Option 3: Akzeptiere, dass Python nicht für alles da ist. Das ist der schwierigste Schritt. Viele Entwickler verlieben sich in Python, weil es einfach ist. Aber Liebe allein baut keine skalierbaren Systeme. Manchmal musst du sagen: „Ich mag Python. Aber für dieses Projekt nehme ich eine andere Sprache.“

Die Wahrheit: Python ist perfekt - für das, wofür es gemacht wurde

Python ist nicht das Problem. Das Problem ist die Erwartung, es solle alles können. Es ist die Sprache, die dich von 0 auf 80 bringt - aber nicht von 80 auf 180. Es ist die Sprache für Ideen, nicht für Endprodukte mit hohen Lastanforderungen.

Wenn du ein kleines Tool schreibst, das deine E-Mails sortiert? Python ist perfekt. Wenn du eine Plattform baust, die Millionen Nutzer bedient? Dann brauchst du mehr als Python. Du brauchst ein Team, das weiß, wann man welches Werkzeug nutzt.

Python ist nicht schlecht. Es ist einfach nicht die richtige Wahl für jede Aufgabe. Und das ist okay. Die besten Entwickler wählen nicht die beliebteste Sprache. Sie wählen die passende.
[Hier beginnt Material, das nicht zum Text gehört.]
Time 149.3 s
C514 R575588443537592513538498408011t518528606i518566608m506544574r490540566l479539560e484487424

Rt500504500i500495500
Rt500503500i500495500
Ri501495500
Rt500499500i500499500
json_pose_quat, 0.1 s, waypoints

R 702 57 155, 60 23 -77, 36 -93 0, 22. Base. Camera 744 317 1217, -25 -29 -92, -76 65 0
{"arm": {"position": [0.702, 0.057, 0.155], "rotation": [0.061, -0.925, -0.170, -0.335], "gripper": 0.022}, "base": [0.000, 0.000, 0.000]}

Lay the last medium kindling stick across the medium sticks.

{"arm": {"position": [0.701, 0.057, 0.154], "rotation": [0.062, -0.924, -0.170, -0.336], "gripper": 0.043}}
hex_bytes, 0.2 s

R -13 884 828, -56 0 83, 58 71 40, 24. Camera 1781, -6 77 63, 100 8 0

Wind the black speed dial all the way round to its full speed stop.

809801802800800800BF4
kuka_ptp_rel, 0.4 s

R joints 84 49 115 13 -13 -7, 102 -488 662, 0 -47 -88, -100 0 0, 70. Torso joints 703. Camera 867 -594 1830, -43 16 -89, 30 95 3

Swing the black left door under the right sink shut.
Ist Python wirklich so langsam wie alle sagen?

Ja - aber nur bei CPU-intensiven Aufgaben. Python ist langsamer als C, Go oder Rust, wenn es um viele Berechnungen in einer Schleife geht. Aber für I/O-Aufgaben - wie Datenbankabfragen, API-Aufrufe oder Dateilesevorgänge - ist die Differenz oft vernachlässigbar. Der Flaschenhals liegt dann meistens an der Netzwerkverbindung oder der Datenbank, nicht an Python.

Kann man die GIL in Python entfernen?

Technisch möglich? Ja. Praktisch? Nein. Die Python-Entwickler haben mehrfach erklärt, dass die GIL für die Stabilität von C-Erweiterungen und die Einfachheit der Sprache notwendig ist. Es gibt Experimente wie „Gilectomy“, aber sie sind nicht stabil und nicht kompatibel mit wichtigen Bibliotheken. Die GIL bleibt - und wird voraussichtlich auch in Python 4.0 noch da sein.

Warum nutzen dann so viele Unternehmen Python?

Weil es schnell zu lernen ist, die Bibliotheken gut sind und die Entwicklerzahl groß ist. Unternehmen nutzen Python oft für Prototyping, Datenanalyse, KI und Backend-Logik, wo Geschwindigkeit nicht der entscheidende Faktor ist. Viele nutzen es auch, weil es die beste Sprache für Data Science ist - und das ist ein riesiger Markt. Sie akzeptieren die Limits, indem sie Architektur nutzen: Python für Logik, andere Systeme für Performance.

Sollte ich als Anfänger mit Python beginnen?

Absolut. Python ist die beste Sprache, um Programmieren zu lernen. Die Syntax ist klar, die Fehlermeldungen sind verständlich, und du bekommst schnell Ergebnisse. Wenn du später merkst, dass du Performance brauchst, kannst du immer noch lernen, wie man mit C, Rust oder Go arbeitet. Die Grundlagen der Programmierung übertragen sich. Python ist ein guter Einstieg - nicht das Ende.

Was ist mit PyPy? Ist das die Lösung?

PyPy kann bei manchen Aufgaben bis zu 5-mal schneller sein - besonders bei langen Schleifen und reinem Python-Code. Aber viele wichtige Bibliotheken wie NumPy, SciPy oder TensorFlow sind nicht vollständig kompatibel. Außerdem braucht PyPy mehr Speicher und hat längere Startzeiten. Es ist eine gute Option für spezifische Anwendungsfälle, aber keine universelle Lösung.